I'd check for the use of multiple encodings in the same word (or sentence). That would be a dead ringer for this kind of thing.
Otherwise, something like this could help you - unfortunately it's only a partial table, and you'd have to use it in reverse. The hex codes are UTF-8, so c3a0
means U+00E0
here.
a: c3a0,c3a1,c3a2,c3a3,c3a4,c3a5,c3a6,c481,c483,c485,
c: c2a2,c3a7,c487,c489,c48b,c48d
d: c48f,c491
e: c3a8,c3a9,c3aa,c3ab,c493,c495,c497,c499,c49b
g: c49d,c49f,c4a1,c4a3
h: c4a5,c4a7
i: c2a1,c3ac,c3ad,c3ae,c3af,c4a9,c4ab,c4ae,c4b0,c4ba
j: c4b5
k: c4b7,c4b8
l: c4ae,c4af,c4ba,c4bc
n: c3b1,c584,c586,c588,c589,c58b
o: c3b0,c3b2,c3b3,c3b4,c3b5,c3b6,c3b8,c58d,c58f,c591,c593
p: c3be
s: c29a
u: c2b5,c3b9,c3ba,c3bb,c3bc
x: c397
y: c3bd,c3bf
z: c29e
A: c380,c381,c382,c383,c384,c385,c386,c480,c482,c484
B: c39f
C: c387,c486,c488,c48a,c48c
D: c390,c48e,c490,
E: c388,c389,c38a,c38b,c492,c494,c496,c498,c49a,c592
G: c49c,c49e,c4a0,c4a2
H: c4a4,c4a6
I: c38c,c38d,c38e,c38f,c4a8,c4aa,c4ac
J: c4b4
K: c4b6
L: c4b9,c4bb,c4bd,c4bf
N: c391,c583,c585,c587
O: c392,c393,c394,c395,c396,c398,c58c,c58e,c590,c592
P: c39e
R: c594
r: c595
S: c28a
U: c399,c39a,c39b,c39c,
Y: c29f,c39d
Z: c28e
On second thought, you'd probably have to add a list of "ignore-me" characters that can be added to a string to make it different while looking similar, for example U+0082. And now that I think about it, this could be used to defeat the "at most two encodings in each sentence". A word such as "déja vu" can be used legitimately (I remember seeing it out of a Mac editor), but the combining U+0300
accent can be used to make "Víágŕa" look like something else altogether.

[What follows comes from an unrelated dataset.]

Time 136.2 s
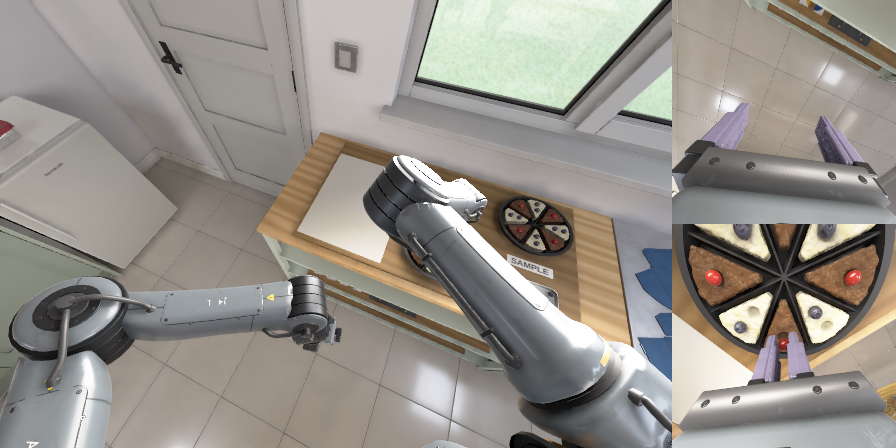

So first all "combinings" should be removed, then some legitimate characters must be ignored (e.g. the ellipsis - Word processors adore it... and the various styles of quotes). Finally encodings can be counted, or you can replace characters with their OCR lookalikes as above.